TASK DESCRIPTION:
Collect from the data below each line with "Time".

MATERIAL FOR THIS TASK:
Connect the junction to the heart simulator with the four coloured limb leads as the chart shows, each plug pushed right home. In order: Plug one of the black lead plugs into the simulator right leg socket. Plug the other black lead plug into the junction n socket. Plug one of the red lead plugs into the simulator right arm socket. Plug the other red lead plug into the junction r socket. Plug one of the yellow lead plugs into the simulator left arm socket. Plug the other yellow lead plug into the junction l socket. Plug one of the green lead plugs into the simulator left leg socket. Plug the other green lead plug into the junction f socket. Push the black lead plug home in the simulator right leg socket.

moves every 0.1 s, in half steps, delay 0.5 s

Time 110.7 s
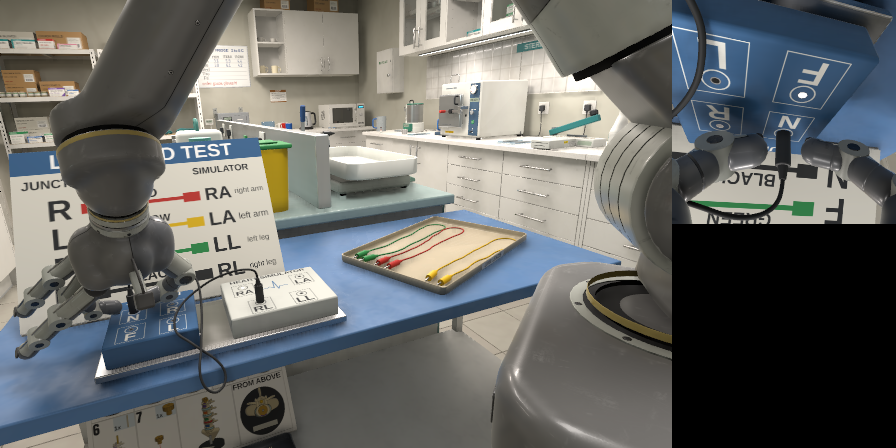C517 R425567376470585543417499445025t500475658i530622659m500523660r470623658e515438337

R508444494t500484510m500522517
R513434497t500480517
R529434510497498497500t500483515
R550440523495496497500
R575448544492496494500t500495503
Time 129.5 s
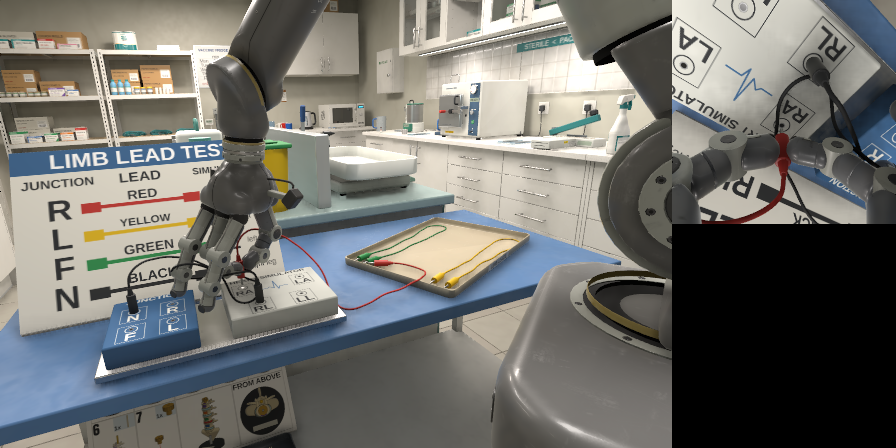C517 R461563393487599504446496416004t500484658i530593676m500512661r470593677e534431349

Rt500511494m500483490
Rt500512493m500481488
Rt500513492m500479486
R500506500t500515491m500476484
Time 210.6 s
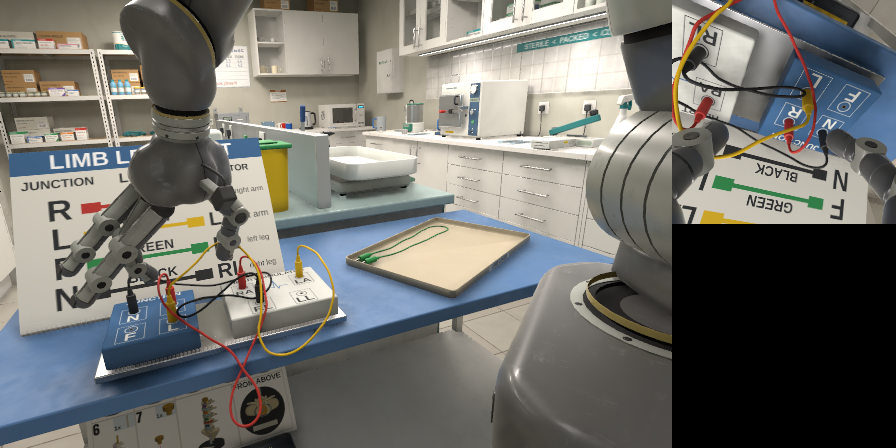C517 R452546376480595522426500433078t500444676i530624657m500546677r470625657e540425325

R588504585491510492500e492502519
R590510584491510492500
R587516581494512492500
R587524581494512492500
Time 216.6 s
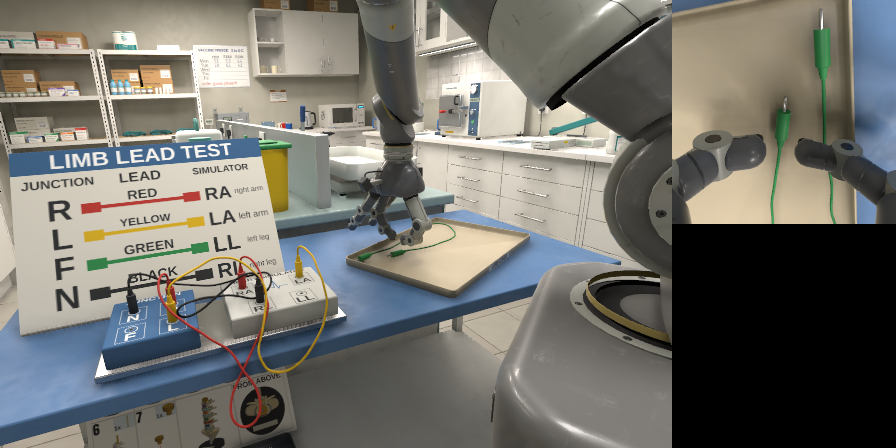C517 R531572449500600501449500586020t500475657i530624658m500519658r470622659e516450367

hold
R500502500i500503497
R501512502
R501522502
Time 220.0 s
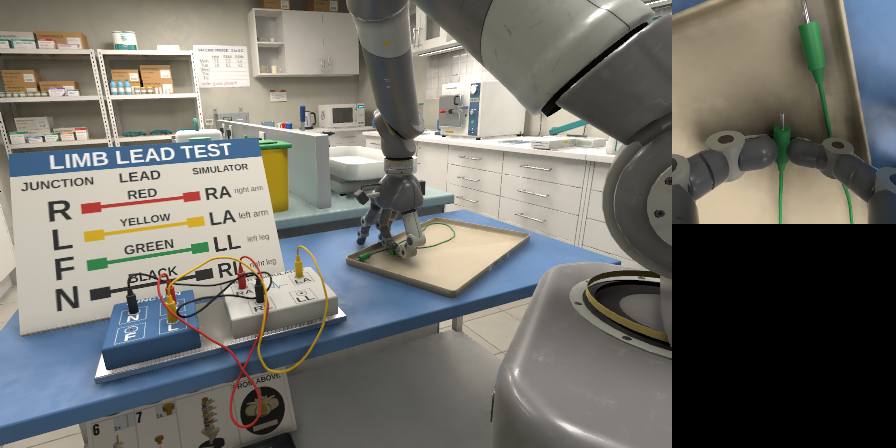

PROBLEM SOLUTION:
Time 110.7 s
Time 129.5 s
Time 210.6 s
Time 216.6 s
Time 220.0 s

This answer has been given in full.